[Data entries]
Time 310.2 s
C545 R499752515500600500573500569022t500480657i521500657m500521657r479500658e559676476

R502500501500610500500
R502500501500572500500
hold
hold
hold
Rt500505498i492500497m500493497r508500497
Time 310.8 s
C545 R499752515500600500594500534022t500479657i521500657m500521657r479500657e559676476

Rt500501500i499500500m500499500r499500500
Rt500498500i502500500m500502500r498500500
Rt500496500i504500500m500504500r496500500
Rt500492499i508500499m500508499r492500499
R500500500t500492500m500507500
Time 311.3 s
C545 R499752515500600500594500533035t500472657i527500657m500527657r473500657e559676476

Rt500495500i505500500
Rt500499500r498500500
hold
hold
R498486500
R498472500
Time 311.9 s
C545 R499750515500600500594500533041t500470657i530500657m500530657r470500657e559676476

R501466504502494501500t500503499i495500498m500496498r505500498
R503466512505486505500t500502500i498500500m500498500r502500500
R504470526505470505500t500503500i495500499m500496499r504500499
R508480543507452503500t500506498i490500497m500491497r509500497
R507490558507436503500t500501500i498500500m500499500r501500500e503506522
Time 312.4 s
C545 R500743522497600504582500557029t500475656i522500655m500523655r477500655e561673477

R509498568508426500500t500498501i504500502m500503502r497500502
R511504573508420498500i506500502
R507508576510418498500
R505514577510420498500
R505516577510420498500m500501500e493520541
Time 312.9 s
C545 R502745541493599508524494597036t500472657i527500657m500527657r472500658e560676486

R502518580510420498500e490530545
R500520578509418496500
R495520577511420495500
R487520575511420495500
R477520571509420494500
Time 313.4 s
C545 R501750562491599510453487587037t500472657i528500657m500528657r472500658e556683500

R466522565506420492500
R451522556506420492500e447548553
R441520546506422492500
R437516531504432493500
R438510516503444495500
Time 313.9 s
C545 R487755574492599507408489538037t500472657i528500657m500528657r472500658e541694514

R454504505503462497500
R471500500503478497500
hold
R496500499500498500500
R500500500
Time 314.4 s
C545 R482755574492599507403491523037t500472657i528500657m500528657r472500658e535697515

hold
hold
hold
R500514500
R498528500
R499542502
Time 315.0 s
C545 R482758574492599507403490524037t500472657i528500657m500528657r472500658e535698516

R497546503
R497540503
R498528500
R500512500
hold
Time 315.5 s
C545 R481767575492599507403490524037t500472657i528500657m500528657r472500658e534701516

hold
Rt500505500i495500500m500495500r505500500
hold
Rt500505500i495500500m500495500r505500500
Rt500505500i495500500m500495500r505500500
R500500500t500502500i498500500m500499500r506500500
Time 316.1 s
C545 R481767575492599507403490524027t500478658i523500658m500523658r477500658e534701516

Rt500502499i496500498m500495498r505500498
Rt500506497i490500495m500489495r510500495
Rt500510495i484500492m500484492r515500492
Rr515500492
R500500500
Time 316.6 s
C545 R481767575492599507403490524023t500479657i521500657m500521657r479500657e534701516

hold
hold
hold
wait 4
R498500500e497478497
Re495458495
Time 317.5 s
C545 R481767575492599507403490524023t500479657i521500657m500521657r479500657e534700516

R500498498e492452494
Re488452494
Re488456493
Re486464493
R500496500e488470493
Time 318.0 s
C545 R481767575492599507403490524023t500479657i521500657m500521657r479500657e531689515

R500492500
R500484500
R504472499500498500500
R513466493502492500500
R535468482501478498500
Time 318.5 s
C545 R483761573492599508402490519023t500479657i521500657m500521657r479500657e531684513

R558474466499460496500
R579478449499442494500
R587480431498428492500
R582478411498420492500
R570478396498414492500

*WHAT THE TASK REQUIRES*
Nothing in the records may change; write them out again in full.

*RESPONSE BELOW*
Time 310.2 s
C545 R499752515500600500573500569022t500480657i521500657m500521657r479500658e559676476

R502500501500610500500
R502500501500572500500
hold
hold
hold
Rt500505498i492500497m500493497r508500497
Time 310.8 s
C545 R499752515500600500594500534022t500479657i521500657m500521657r479500657e559676476

Rt500501500i499500500m500499500r499500500
Rt500498500i502500500m500502500r498500500
Rt500496500i504500500m500504500r496500500
Rt500492499i508500499m500508499r492500499
R500500500t500492500m500507500
Time 311.3 s
C545 R499752515500600500594500533035t500472657i527500657m500527657r473500657e559676476

Rt500495500i505500500
Rt500499500r498500500
hold
hold
R498486500
R498472500
Time 311.9 s
C545 R499750515500600500594500533041t500470657i530500657m500530657r470500657e559676476

R501466504502494501500t500503499i495500498m500496498r505500498
R503466512505486505500t500502500i498500500m500498500r502500500
R504470526505470505500t500503500i495500499m500496499r504500499
R508480543507452503500t500506498i490500497m500491497r509500497
R507490558507436503500t500501500i498500500m500499500r501500500e503506522
Time 312.4 s
C545 R500743522497600504582500557029t500475656i522500655m500523655r477500655e561673477

R509498568508426500500t500498501i504500502m500503502r497500502
R511504573508420498500i506500502
R507508576510418498500
R505514577510420498500
R505516577510420498500m500501500e493520541
Time 312.9 s
C545 R502745541493599508524494597036t500472657i527500657m500527657r472500658e560676486

R502518580510420498500e490530545
R500520578509418496500
R495520577511420495500
R487520575511420495500
R477520571509420494500
Time 313.4 s
C545 R501750562491599510453487587037t500472657i528500657m500528657r472500658e556683500

R466522565506420492500
R451522556506420492500e447548553
R441520546506422492500
R437516531504432493500
R438510516503444495500
Time 313.9 s
C545 R487755574492599507408489538037t500472657i528500657m500528657r472500658e541694514

R454504505503462497500
R471500500503478497500
hold
R496500499500498500500
R500500500
Time 314.4 s
C545 R482755574492599507403491523037t500472657i528500657m500528657r472500658e535697515

hold
hold
hold
R500514500
R498528500
R499542502
Time 315.0 s
C545 R482758574492599507403490524037t500472657i528500657m500528657r472500658e535698516

R497546503
R497540503
R498528500
R500512500
hold
Time 315.5 s
C545 R481767575492599507403490524037t500472657i528500657m500528657r472500658e534701516

hold
Rt500505500i495500500m500495500r505500500
hold
Rt500505500i495500500m500495500r505500500
Rt500505500i495500500m500495500r505500500
R500500500t500502500i498500500m500499500r506500500
Time 316.1 s
C545 R481767575492599507403490524027t500478658i523500658m500523658r477500658e534701516

Rt500502499i496500498m500495498r505500498
Rt500506497i490500495m500489495r510500495
Rt500510495i484500492m500484492r515500492
Rr515500492
R500500500
Time 316.6 s
C545 R481767575492599507403490524023t500479657i521500657m500521657r479500657e534701516

hold
hold
hold
wait 4
R498500500e497478497
Re495458495
Time 317.5 s
C545 R481767575492599507403490524023t500479657i521500657m500521657r479500657e534700516

R500498498e492452494
Re488452494
Re488456493
Re486464493
R500496500e488470493
Time 318.0 s
C545 R481767575492599507403490524023t500479657i521500657m500521657r479500657e531689515

R500492500
R500484500
R504472499500498500500
R513466493502492500500
R535468482501478498500
Time 318.5 s
C545 R483761573492599508402490519023t500479657i521500657m500521657r479500657e531684513

R558474466499460496500
R579478449499442494500
R587480431498428492500
R582478411498420492500
R570478396498414492500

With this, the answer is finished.